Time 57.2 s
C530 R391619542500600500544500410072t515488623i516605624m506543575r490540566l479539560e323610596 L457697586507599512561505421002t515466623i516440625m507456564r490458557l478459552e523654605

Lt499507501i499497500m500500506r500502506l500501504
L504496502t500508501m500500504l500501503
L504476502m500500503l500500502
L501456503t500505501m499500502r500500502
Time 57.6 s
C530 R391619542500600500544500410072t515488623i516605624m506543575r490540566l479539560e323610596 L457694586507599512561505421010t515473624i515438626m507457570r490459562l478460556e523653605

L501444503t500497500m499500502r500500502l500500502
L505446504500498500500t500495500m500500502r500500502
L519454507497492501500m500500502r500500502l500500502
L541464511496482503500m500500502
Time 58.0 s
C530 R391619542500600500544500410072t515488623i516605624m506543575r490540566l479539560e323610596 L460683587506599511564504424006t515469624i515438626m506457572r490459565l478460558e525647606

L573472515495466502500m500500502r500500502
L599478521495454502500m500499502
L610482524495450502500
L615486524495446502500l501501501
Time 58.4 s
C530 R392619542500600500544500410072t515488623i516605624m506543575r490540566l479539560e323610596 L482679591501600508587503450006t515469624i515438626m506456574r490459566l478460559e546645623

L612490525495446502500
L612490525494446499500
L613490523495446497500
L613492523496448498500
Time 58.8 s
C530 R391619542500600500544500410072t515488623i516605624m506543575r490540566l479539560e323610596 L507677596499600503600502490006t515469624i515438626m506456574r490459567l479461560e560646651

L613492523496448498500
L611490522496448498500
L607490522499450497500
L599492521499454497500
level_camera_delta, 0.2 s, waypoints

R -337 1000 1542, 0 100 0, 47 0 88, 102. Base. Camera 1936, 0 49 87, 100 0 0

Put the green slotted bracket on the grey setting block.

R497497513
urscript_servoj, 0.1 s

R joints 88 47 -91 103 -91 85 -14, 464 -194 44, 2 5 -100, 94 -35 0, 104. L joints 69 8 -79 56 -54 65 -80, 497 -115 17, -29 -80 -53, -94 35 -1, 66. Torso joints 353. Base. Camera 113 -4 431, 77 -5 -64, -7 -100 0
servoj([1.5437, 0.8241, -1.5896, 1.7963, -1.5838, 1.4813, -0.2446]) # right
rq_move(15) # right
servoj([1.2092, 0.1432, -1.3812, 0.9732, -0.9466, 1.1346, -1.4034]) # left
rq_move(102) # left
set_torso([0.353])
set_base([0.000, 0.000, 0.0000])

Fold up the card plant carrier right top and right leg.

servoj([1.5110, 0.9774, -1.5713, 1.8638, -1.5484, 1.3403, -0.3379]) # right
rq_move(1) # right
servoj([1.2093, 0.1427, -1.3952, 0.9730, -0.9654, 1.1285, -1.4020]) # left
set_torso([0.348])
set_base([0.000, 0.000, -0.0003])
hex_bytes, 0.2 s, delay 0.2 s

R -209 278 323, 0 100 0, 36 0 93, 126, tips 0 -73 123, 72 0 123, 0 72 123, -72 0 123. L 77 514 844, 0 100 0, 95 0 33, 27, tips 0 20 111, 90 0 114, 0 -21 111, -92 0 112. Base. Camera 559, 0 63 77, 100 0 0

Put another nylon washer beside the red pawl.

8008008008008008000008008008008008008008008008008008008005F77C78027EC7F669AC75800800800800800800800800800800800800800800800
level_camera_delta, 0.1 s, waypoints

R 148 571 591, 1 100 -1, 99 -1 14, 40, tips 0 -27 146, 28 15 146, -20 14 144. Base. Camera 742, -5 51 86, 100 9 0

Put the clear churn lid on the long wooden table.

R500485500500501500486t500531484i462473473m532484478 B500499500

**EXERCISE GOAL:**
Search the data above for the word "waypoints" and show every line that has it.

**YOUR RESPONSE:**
level_camera_delta, 0.2 s, waypoints
level_camera_delta, 0.1 s, waypoints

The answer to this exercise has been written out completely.